When the graphic ROM 12 is converted to a graphic on a television, the horizontal and vertical data interpolators shown in FIGS. 4 and 5 are connected in series to interpolate a portion of the graphic ROM 12 which is shorter than the access time. This makes it possible to smooth the edge portion of the figure.

[0018]

As is apparent from the above embodiment, the present invention realizes the coordinate conversion circuit and the arithmetic circuit by the ROM regardless of the polar coordinate figure, and does not reconstruct a new arithmetic circuit. In addition, a new pattern can be realized only by changing the ROM, and the circuit scale can be reduced as compared with the conventional one, so that the cost can be reduced.

[Brief description of drawings]

FIG. 1 is a block diagram of a wipe pattern generator according to an embodiment of the present invention.

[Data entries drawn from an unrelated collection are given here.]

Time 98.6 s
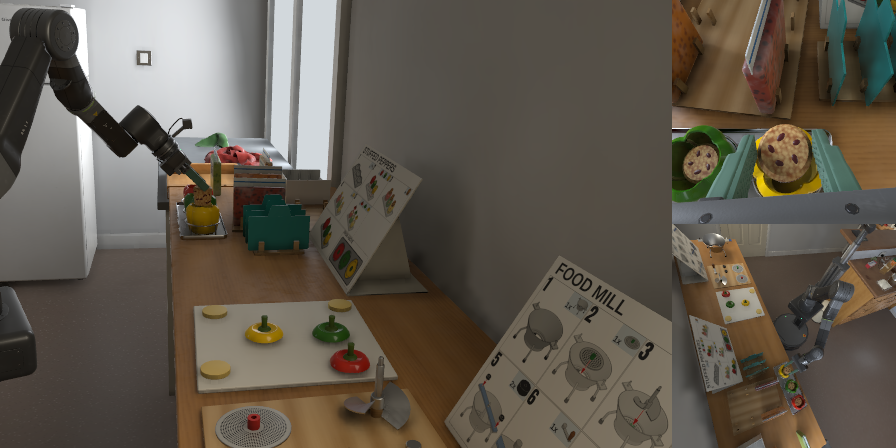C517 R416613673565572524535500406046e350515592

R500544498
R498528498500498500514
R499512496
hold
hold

FIG. 2 is a ROM calculation diagram of a figure for a heart-shaped wipe pattern in one embodiment of the present invention.

FIG. 3 is a ROM stand-up diagram of a figure for a heart-shaped wipe pattern in one embodiment of the present invention.

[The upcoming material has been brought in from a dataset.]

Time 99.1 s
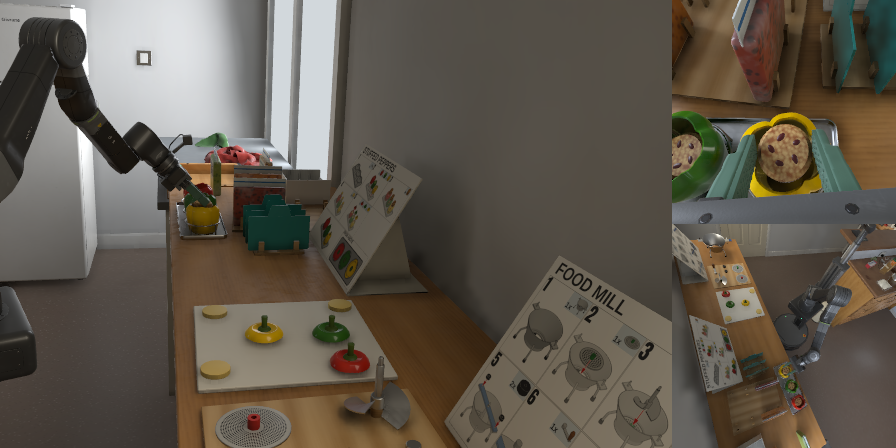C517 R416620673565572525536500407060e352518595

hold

FIG. 4 is a block diagram of a horizontal data interpolator according to an embodiment of the present invention.

FIG. 5 is a block diagram of a vertical direction data interpolator according to an embodiment of the present invention.

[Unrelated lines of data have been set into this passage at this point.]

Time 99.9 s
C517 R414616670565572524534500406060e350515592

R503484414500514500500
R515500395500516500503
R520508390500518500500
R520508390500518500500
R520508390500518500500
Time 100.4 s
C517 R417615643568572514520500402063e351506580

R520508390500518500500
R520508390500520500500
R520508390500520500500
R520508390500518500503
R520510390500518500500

FIG. 6 is a block diagram of a wipe pattern generator in a conventional example.

[Explanation of symbols]

 11 address generator 12 graphic ROM 13 data interpolator 14 comparator 15 controller 21 D flip-flop 22, 23 adder 24, 25, 26 selector 31 1H delay device 32 adder 33 selector

Claims (4)

[Claims] 1. An address generator for generating Cartesian coordinates,
A graphic ROM for storing the graphic data and outputting the graphic data corresponding to the address signal from the address generator;
A data interpolator for smoothly interpolating the graphic data output from the graphic ROM so as to be suitable for display, and a comparison for varying the size of the graphic from the data interpolator by changing a predetermined threshold value. Pattern generating device with a container. 2. The graphic ROM formulates a graphic in which the solution of the equation is a pole by a cubic function of z = f (x, y), and converts the data resulting from the solution of the equation into DECIMAL to HEX. The wipe pattern generator according to claim 1, wherein the wipe pattern generator stores the wipe pattern. 3. The wipe pattern generator according to claim 1, wherein the data interpolator smoothes an edge portion by interpolating a portion less than the access time of the graphic ROM. 4. The wipe pattern generator according to claim 3, wherein the data interpolator comprises a horizontal data interpolator and a vertical data interpolator connected in series.